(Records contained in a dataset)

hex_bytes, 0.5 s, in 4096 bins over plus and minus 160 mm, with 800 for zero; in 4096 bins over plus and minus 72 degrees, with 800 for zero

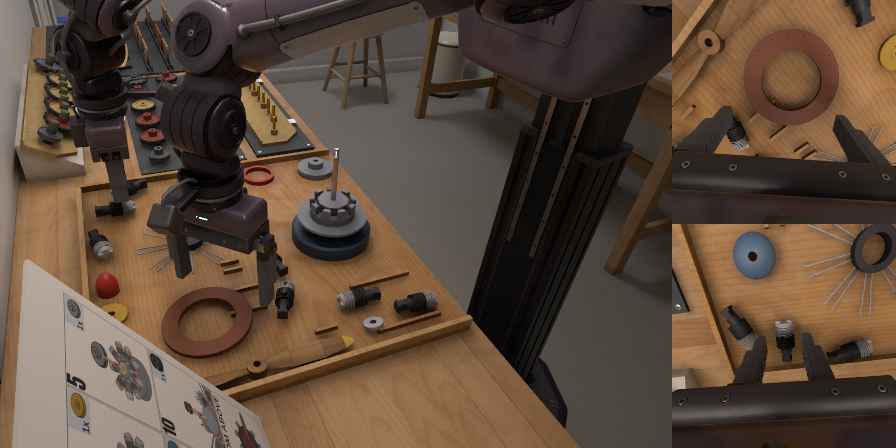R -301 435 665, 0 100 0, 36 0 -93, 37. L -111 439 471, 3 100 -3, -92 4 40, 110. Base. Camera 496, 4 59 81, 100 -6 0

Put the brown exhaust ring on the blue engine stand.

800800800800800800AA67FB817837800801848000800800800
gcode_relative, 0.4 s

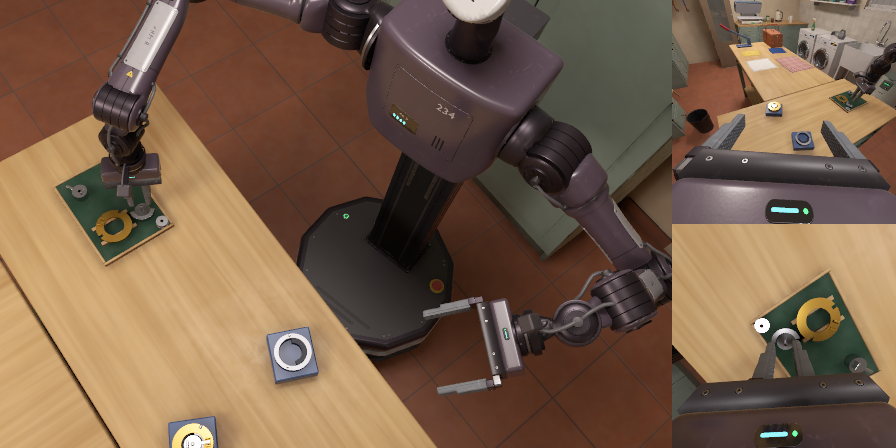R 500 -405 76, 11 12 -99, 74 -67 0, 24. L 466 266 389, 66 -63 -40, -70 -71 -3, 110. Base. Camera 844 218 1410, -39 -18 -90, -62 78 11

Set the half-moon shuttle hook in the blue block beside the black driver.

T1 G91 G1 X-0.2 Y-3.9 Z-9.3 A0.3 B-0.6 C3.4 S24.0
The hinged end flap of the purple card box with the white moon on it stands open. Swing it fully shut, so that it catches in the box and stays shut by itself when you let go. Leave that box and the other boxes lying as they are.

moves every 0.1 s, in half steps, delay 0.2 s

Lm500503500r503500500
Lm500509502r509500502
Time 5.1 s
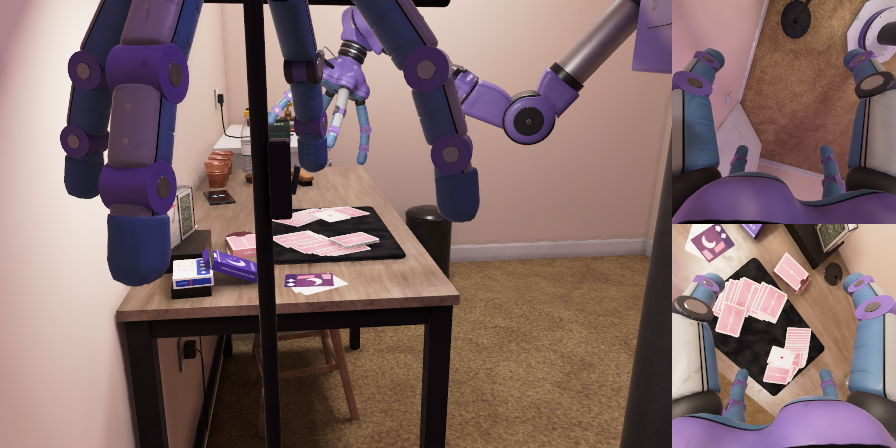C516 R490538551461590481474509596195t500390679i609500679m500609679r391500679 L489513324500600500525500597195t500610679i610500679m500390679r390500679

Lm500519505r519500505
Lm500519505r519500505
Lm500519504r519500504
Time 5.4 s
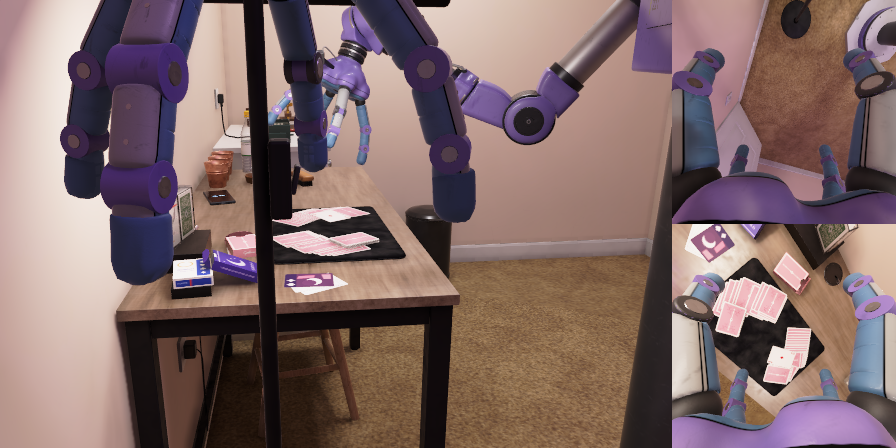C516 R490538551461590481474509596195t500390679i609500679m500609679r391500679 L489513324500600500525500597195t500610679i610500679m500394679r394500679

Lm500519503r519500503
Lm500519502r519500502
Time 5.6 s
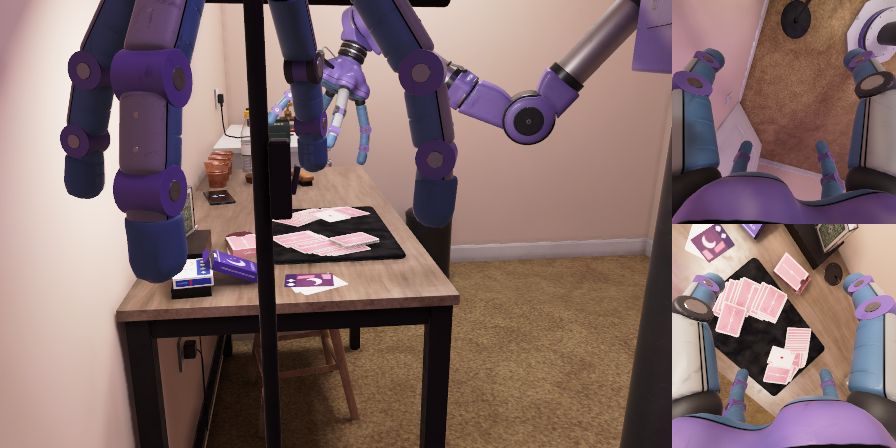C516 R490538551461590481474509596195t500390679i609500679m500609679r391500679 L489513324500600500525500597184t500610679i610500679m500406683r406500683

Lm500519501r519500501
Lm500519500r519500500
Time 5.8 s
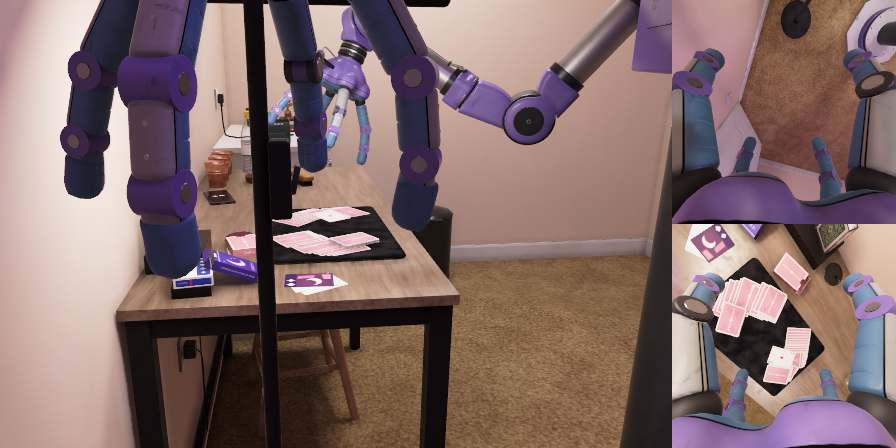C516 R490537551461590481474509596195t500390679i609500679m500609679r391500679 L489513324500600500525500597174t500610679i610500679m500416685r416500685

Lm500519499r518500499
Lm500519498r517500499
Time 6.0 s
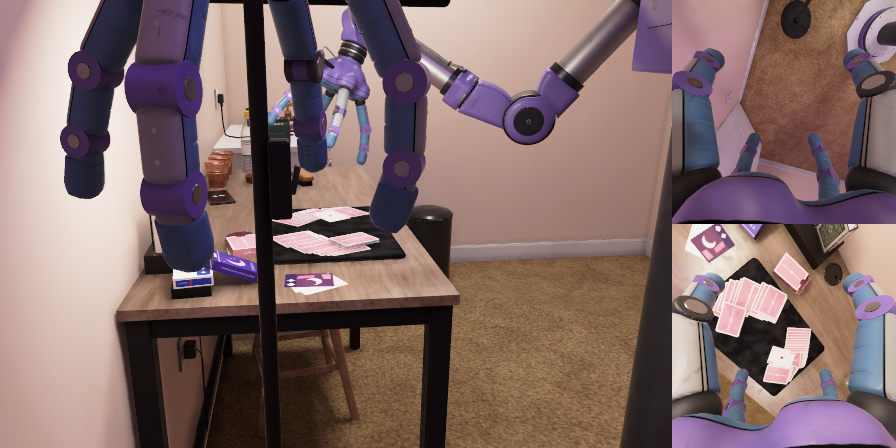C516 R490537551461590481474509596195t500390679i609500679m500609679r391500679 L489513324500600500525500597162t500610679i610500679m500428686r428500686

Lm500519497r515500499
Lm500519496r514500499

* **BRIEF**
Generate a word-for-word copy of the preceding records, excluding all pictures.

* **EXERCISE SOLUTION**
hex_bytes, 0.5 s, in 4096 bins over plus and minus 160 mm, with 800 for zero; in 4096 bins over plus and minus 72 degrees, with 800 for zero

R -301 435 665, 0 100 0, 36 0 -93, 37. L -111 439 471, 3 100 -3, -92 4 40, 110. Base. Camera 496, 4 59 81, 100 -6 0

Put the brown exhaust ring on the blue engine stand.

800800800800800800AA67FB817837800801848000800800800
gcode_relative, 0.4 s

R 500 -405 76, 11 12 -99, 74 -67 0, 24. L 466 266 389, 66 -63 -40, -70 -71 -3, 110. Base. Camera 844 218 1410, -39 -18 -90, -62 78 11

Set the half-moon shuttle hook in the blue block beside the black driver.

T1 G91 G1 X-0.2 Y-3.9 Z-9.3 A0.3 B-0.6 C3.4 S24.0
The hinged end flap of the purple card box with the white moon on it stands open. Swing it fully shut, so that it catches in the box and stays shut by itself when you let go. Leave that box and the other boxes lying as they are.

moves every 0.1 s, in half steps, delay 0.2 s

Lm500503500r503500500
Lm500509502r509500502
Time 5.1 s
C516 R490538551461590481474509596195t500390679i609500679m500609679r391500679 L489513324500600500525500597195t500610679i610500679m500390679r390500679

Lm500519505r519500505
Lm500519505r519500505
Lm500519504r519500504
Time 5.4 s
C516 R490538551461590481474509596195t500390679i609500679m500609679r391500679 L489513324500600500525500597195t500610679i610500679m500394679r394500679

Lm500519503r519500503
Lm500519502r519500502
Time 5.6 s
C516 R490538551461590481474509596195t500390679i609500679m500609679r391500679 L489513324500600500525500597184t500610679i610500679m500406683r406500683

Lm500519501r519500501
Lm500519500r519500500
Time 5.8 s
C516 R490537551461590481474509596195t500390679i609500679m500609679r391500679 L489513324500600500525500597174t500610679i610500679m500416685r416500685

Lm500519499r518500499
Lm500519498r517500499
Time 6.0 s
C516 R490537551461590481474509596195t500390679i609500679m500609679r391500679 L489513324500600500525500597162t500610679i610500679m500428686r428500686

Lm500519497r515500499
Lm500519496r514500499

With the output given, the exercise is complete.